Sokura Nishiki
(scénario & dessin)
d’après Tsukasa Hojo

City Hunter Rebirth, tome 4

Manga, polar / humour
Publié en VF le 07 novembre 2019 chez Ki-oon
Publié en VO là partir de 2017 par Tokuma Shoten dans Comic Zenon (« Kyou Kara City Hunter »)

Pour Saori, la vie suit désormais son cours dans l’univers de City Hunter… Mais, à sa grande surprise, elle n’est pas la seule à se retrouver dans cette étrange situation : elle se lie d’amitié avec Yurika, une écolière au caractère bien trempé qui, comme elle, n’est autre qu’une adulte dans un corps de petite fille… et une fan inconditionnelle de Ryo !
Seulement, depuis quelque temps, la collégienne semble soucieuse… Ses affaires disparaissent mystérieusement ! Takehiko, un de ses copains de classe, décide donc d’enquêter et tombe nez à nez avec son professeur, qui n’hésite pas à l’accuser du vol…

Et ben voilà ce n’était pas difficile : avec ce tome 4 le mangaka sort des sentiers battus donc d’une zone de confort ronronnante pour faire du neuf, avec des enjeux différents du manga d’origine donc un véritable suspens.

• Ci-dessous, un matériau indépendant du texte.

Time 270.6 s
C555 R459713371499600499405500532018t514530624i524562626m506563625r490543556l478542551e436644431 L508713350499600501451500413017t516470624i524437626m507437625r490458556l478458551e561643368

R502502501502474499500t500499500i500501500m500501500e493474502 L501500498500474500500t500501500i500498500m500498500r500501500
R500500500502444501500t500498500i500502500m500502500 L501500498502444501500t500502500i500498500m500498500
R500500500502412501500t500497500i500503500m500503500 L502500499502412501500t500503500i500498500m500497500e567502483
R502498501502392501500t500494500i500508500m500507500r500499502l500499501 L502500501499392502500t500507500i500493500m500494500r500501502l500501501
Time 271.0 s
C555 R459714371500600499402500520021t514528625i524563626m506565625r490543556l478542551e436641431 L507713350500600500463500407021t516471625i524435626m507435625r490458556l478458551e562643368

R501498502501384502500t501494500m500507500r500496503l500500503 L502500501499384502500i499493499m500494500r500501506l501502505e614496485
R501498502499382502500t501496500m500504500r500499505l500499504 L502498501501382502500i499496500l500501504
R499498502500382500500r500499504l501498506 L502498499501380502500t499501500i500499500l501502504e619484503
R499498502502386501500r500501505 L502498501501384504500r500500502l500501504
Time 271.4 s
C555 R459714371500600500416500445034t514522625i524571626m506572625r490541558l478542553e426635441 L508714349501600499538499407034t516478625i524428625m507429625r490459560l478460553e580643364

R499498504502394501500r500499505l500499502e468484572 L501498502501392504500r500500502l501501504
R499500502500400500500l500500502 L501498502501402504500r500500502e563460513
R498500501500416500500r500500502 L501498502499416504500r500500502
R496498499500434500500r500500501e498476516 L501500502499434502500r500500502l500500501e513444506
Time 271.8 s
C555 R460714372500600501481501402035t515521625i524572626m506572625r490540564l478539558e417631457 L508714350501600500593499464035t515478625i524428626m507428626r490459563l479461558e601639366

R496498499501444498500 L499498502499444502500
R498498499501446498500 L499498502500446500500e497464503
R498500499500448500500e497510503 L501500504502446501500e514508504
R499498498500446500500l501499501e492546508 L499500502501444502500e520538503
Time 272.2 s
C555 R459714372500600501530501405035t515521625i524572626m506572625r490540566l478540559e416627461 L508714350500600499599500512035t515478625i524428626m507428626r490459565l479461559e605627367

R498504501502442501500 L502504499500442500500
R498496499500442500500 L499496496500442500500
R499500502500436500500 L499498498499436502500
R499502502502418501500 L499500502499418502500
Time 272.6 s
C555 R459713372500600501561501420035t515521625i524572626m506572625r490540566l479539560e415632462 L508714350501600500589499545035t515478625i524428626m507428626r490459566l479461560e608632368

Au début Kaori / Saori et Yurika Tojo-In se disent que Tsukasa Hojo n’a pas raconté toute les vie de leurs héros favori dans leur manga chéri, jusqu’au moment où elles comprennent qu’en arpentant les voies de l’inconnu elles ne savent pas par avance ce qu’il va se passer donc qu’elles risquent désormais leurs vies…

C’est dommage que commencer par une 1ère partie très Sous un Rayon de Soleil : on reprend l’adulte piégée dans un corps d’enfant qui revit les joies et les peines de l’enfance, sauf que le pédéraste érotomane qui faisait plus figure de pré-adolescent attardé qu’autre chose est ici remplacé par un authentique psychopathe qui vit du business de la pédérastie (et on n’ose imaginer le pire). Le professeur Goda a toujours été premier en tout, il est persuadé d’être parfait et supérieur au reste du monde, et que donc il a tous les droits y compris exploiter et terroriser des enfants et qu’il doit rester impuni parce qu’il serait un génie… Bref un hominus crevaricus comme les élites autoproclamés en compte tant qui insupportent autant Tsukasa Hojo que Sokura Nishiki (n’est-ce pas, Madame Ségolène Royale alias la Dame Blanche du Poitou). Pas de chance pour lui, Ryo Saeba et Umibozu les terreurs de Shinjuku ont pris le petit Takehiko sous leurs ailes donc il va prendre cher !!! Et pour Takehiko l’avenir est désormais tout tracé : quand il sera grand il sera comme Falcon et fera comme Falcon…

– Le truc, c’est de ne pas écouter les rumeurs et d’aller vérifier les choses par soi-même avant de juger !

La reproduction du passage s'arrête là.